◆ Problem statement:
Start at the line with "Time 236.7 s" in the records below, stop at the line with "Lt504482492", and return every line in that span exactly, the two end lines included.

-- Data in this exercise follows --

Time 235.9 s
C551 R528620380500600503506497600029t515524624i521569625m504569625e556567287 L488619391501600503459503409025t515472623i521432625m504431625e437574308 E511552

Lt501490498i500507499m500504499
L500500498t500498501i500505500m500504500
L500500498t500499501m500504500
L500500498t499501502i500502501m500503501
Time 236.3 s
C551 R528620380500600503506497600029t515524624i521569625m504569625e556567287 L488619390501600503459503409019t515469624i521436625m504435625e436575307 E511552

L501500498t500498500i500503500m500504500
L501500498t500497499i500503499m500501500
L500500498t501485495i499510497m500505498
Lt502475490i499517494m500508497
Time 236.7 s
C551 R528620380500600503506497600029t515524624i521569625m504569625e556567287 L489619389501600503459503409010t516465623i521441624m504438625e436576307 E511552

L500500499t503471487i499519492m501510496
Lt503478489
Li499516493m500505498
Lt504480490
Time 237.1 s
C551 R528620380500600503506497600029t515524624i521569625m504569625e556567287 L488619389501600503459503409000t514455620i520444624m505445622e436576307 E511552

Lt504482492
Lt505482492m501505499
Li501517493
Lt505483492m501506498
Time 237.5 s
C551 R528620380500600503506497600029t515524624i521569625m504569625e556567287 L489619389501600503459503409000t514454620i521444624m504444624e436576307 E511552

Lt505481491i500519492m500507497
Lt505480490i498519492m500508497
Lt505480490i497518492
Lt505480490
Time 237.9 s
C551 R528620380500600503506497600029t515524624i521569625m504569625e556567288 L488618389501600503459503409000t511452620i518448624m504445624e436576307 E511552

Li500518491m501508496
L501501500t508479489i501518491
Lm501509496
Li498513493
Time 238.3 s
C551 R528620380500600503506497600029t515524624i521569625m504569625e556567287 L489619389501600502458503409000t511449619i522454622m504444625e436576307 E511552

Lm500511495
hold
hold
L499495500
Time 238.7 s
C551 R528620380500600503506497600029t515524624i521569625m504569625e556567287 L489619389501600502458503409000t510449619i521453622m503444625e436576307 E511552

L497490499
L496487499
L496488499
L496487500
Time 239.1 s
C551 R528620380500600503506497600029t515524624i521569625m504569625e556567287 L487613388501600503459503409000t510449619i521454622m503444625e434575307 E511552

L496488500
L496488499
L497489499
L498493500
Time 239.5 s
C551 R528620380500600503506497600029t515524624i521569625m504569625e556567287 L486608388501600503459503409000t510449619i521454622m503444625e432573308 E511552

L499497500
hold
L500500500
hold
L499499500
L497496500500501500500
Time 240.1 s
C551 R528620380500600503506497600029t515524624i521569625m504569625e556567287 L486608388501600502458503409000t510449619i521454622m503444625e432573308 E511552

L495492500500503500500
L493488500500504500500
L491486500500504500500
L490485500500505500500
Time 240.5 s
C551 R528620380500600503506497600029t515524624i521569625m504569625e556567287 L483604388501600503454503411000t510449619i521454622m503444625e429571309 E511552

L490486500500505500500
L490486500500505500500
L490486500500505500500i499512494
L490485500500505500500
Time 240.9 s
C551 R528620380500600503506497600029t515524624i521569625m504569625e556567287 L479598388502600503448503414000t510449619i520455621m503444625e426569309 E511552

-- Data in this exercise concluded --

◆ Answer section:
Time 236.7 s
C551 R528620380500600503506497600029t515524624i521569625m504569625e556567287 L489619389501600503459503409010t516465623i521441624m504438625e436576307 E511552

L500500499t503471487i499519492m501510496
Lt503478489
Li499516493m500505498
Lt504480490
Time 237.1 s
C551 R528620380500600503506497600029t515524624i521569625m504569625e556567287 L488619389501600503459503409000t514455620i520444624m505445622e436576307 E511552

Lt504482492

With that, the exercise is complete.